CAJ | 학술논문

采用基因枪法将小麦反义Mlo基因导入扬麦158和济麦20的幼胚愈伤组织中,在含除草剂的分化培养基上经两轮筛选,获得抗性再生植株.PCR检测、PCR-Southern杂交、基因组DNA斑点杂交和除草剂BASTA抗性分析结果证实已获得转基因扬麦158和济麦20阳性植株,荧光定量表达分析亦证明Mlo基因发生沉默.对T0和T1代转基因植株的白粉病抗性鉴定表明,有6个转基因株系高抗白粉病.对T1代转基因小麦接种白粉菌后孢子发育的显微观察结果显示, Mlo反义基因的导入明显加快了乳突的形成和维持时间,有效抑制了吸器的发育,因而使转Mlo反义基因材料表现抗病性.
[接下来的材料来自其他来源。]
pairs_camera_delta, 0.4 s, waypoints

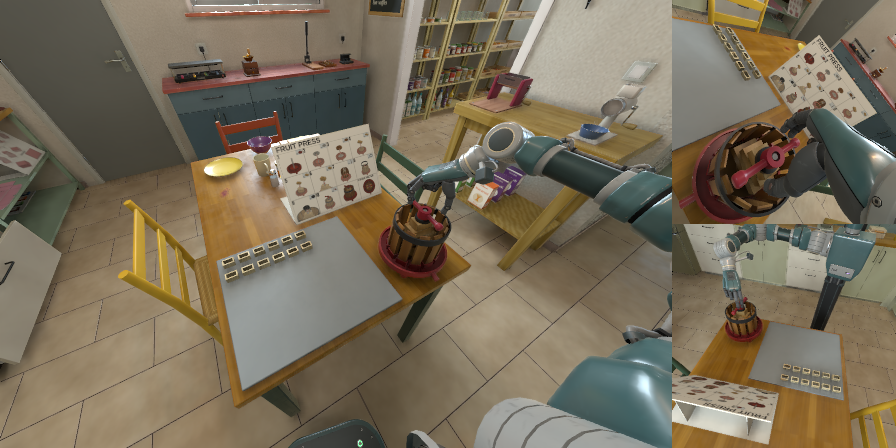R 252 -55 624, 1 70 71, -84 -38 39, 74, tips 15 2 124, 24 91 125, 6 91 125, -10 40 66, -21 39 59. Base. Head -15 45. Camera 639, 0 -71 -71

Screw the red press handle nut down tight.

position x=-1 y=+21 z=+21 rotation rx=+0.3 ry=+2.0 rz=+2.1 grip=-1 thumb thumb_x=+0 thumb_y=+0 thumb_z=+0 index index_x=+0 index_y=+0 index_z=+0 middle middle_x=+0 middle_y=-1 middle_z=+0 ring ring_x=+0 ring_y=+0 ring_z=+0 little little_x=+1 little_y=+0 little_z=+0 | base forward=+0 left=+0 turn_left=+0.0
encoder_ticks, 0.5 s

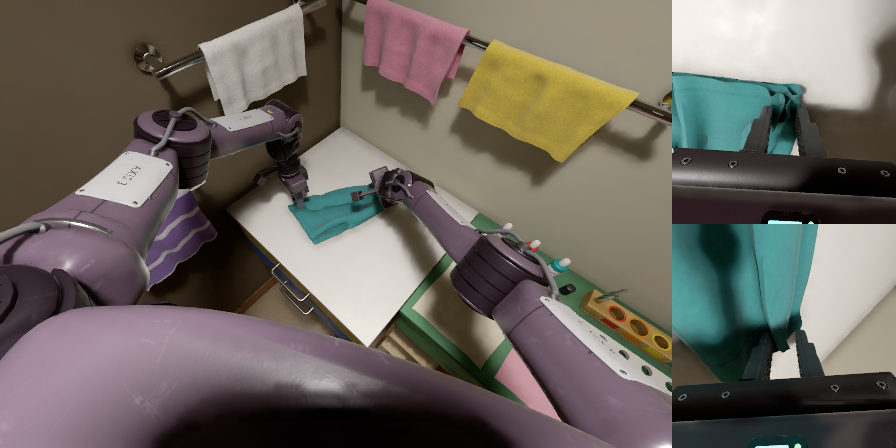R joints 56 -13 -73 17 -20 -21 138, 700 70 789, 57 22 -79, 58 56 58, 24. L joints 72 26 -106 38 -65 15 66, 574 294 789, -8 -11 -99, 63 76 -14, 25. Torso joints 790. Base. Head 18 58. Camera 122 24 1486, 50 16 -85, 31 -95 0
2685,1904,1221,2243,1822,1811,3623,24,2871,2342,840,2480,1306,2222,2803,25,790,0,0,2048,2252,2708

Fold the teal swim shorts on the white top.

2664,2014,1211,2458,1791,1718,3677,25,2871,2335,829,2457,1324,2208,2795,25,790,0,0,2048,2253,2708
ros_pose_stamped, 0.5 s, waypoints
채용기인창법장소맥반의Mlo기인도입양맥158화제맥20적유배유상조직중,재함제초제적분화배양기상경량륜사선,획득항성재생식주.PCR검측、PCR-Southern잡교、기인조DNA반점잡교화제초제BASTA항성분석결과증실이획득전기인양맥158화제맥20양성식주,형광정량표체분석역증명Mlo기인발생침묵.대T0화T1대전기인식주적백분병항성감정표명,유6개전기인주계고항백분병.대T1대전기인소맥접충백분균후포자발육적현미관찰결과현시, Mlo반의기인적도입명현가쾌료유돌적형성화유지시간,유효억제료흡기적발육,인이사전Mlo반의기인재료표현항병성.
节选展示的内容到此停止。